Increasing bank angle, load factor and rate of turn

I came across this question and I get why the answer is correct but I don’t really understand why by increasing angle of bank from 20 to 30 the load factor has not increased (option B in the image). In theory load factor equals 1/cos(bank angle).

Hope the question is clear. Thanks.

• What's the source? Dec 28, 2022 at 7:00
• @tedder42 Aviation Exam Dec 28, 2022 at 15:22
• @ArisMartínezVentura unless it's a book called "aviation exam" that isn't a source. Presumably an aviation exam for a specific country and rating from a specific website or app or book? Dec 28, 2022 at 20:31
• @quietflyer It is, I’ve added the tag. Dec 29, 2022 at 18:12
• @tedder42 there is indeed a book. It’s called “JAA Test Prep” from Aviation Exam. It’s an ATPL question bank. Dec 29, 2022 at 18:14

You are right, of course. B is also correct. Never put too much stock in the so-called "right" answer to a test question. It is extremely common to find mistakes in these materials.
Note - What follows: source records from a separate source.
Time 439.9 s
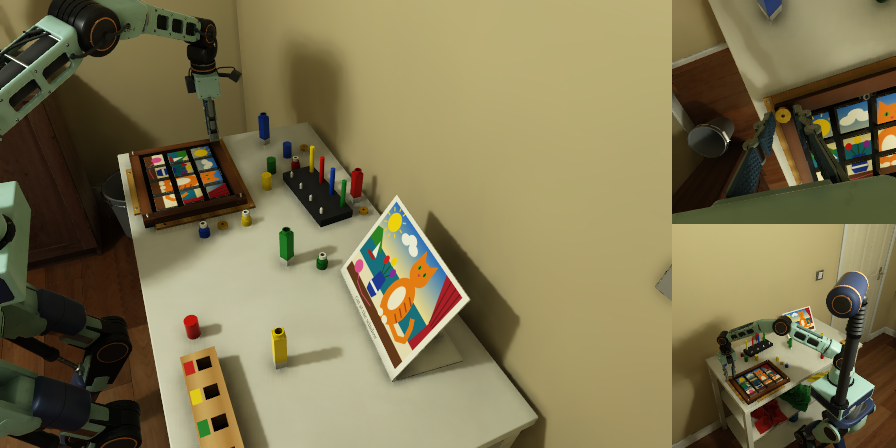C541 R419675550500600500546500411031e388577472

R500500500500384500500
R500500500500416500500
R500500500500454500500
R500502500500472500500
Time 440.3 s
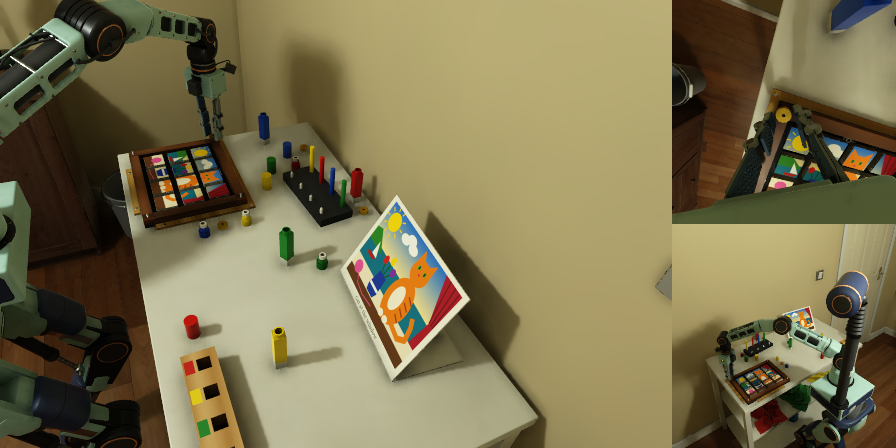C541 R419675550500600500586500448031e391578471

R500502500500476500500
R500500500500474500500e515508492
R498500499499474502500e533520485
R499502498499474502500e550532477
Here's a bit of conjecture as to how this error may have occurred: in ground school materials, many graphs exist that appear to show that the increase in load factor is negligible at bank angles of 30 degrees or lower. Perhaps the test question was created by someone who was looking at such a graph.
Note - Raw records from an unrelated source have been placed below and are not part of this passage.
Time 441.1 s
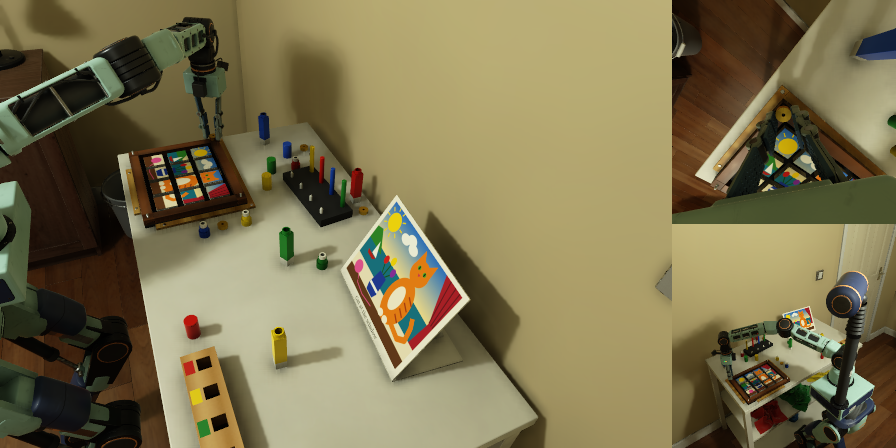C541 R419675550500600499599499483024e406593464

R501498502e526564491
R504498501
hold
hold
Here is one example of such a graph:

On closer examination, we find a lot of problems with this graph. For one thing, the lines are so wide that small changes in the parameters are hard to see. A more serious defect is that the load factor curve has been shifted downward from where it ought to be if the y value is meant to be zero along the bottom of the graph-- after all, the load factor is 1, not zero, in wings-level linear flight. Also, no scale is given for the load factor curve-- it is clear that it cannot be the same as the scale for the "percent increase in stall speed" graph.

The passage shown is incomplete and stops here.